Next, the patent data (execution example) of Asahi Glass which has a prescribed property value is looked for.Double-click in the light blue [Specified] cell in the [Property] column. The [property] dialog box is activated. Click the mark to the left of 'Mechanical, Physical' to invoke the submenu. Click the mark to the left of 'Density, Porosity' in the submenu. Click the mark for 'Density' in the second submenu. Then, referring to the values just printed from the details window, click '0510 Density at RT' in the third submenu, and press the [OK] button to specify the property item. The 2.7(g/cm3) (from the detail window printout) is input to the min% column, and 2.9(g/cm3) is input to the max% column.  Moving to the second line of the [Property] column, double-click in the light blue [Specified] cell. The [property] dialog box is activated. Click the mark to the left of 'Thermal' to invoke the submenu. Click the mark to the left of 'Thermal Expansion' in the submenu. Click the mark for 'Linear Expansion Coeff' in the second submenu and, referring to the numerical values from the printed details window, click '1020 Expansion Coeff (Typical)' in the third submenu, then press the [OK] button to specify the property item and put 81 into the min% column, and 85 into the max% column.  Next, 'Patent' is specified in the [Data Source] column. 'Asahi Glass(J)' is specified in the [Pat. Company] column, then the [Search] button is pushed.

Thirteen glasses are displayed in the retrieval results list. It will be seen that three glasses having almost the same values of density and thermal expansion coefficient as glass No.167699 are displayed.

To examine other properties described in the details window, the [Property...] button in the upper right part of the retrieval result list is clicked and the [Property ID] small window is displayed. The check box of '1123 T at 1E14.5 dPa・s(Strain P)' is clicked. [OK] is pushed and 'Strain Point' is added to the retrieval results list. It is seen that the glass of the same strain point as glass No.167699 is No.225008. A detailed window in which the glass composition is described is displayed by double-clicking the line on which that glass appears. It is also possible to confirm the glass composition on the retrieval result list by using the [Component...] button there.

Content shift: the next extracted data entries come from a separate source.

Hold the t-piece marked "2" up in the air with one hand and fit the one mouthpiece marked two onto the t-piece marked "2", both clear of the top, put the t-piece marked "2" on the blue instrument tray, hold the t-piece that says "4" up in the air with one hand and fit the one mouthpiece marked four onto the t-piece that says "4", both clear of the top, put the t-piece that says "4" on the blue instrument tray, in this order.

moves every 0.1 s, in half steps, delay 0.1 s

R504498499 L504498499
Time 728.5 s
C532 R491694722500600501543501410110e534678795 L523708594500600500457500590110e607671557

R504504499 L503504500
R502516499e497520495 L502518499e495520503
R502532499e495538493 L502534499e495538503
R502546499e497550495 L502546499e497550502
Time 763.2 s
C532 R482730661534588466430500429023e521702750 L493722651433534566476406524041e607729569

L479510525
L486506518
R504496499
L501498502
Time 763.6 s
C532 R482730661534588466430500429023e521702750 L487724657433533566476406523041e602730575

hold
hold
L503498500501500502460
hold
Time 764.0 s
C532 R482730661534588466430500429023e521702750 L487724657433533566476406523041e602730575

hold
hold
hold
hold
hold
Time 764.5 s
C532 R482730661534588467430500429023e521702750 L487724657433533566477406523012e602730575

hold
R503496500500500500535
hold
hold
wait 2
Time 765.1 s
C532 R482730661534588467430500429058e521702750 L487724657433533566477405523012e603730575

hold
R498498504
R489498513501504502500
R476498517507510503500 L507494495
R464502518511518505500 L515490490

(3) Searching for image data  The image data stored in INTERGLAD Ver. 6 are temperature- viscosity dependence, temperature-diffusion coefficient dependence, temperature-electrical conductivity (DC resistivity, AC resistivity) dependence and the optical wavelength dispersion of the refractive index. These data can be shown as figures using the coefficients or constants of the characteristic equation for each property. On the other hand, there are thermal expansion curves as well as transmission, absorption, reflection and emission spectra in the form of high-density numerical data. Here, we introduce an example of the temperature-viscosity dependence of fluoride glasses.  Press the [Reset] button in the query specification window and select 'mol%' by clicking the [mass%] pull-down menu. Input 'ZrF4' in the light blue [Component] cell in the [Composition] column and enter 60 in the [%min] cell. Next, input ' Fluoride' in the [Glass System] cell, double-click in the [Property] cell, and select 'Thermal' , 'Viscosity' and '1231 Const A of Fulcher Eq (Fig), in that order, using the menu, specifying '1231' , and clicking [OK]. Specify '1232' and '1233' in the other boxes and then click the [Search] button.  Three sets of data from three data source are shown in the retrieved glasses window. Because the three constants for Fulcher' s equation necessary for displaying figures are collected as numerical values for the 1st and 2nd glasses, the result is a figure. A figure showing the temperature dependency of the viscosity appears when [Const. Fulcher's Eq] is clicked after the [Figure] pull-down menu to the lower of the detail window for the 2nd glass is opened.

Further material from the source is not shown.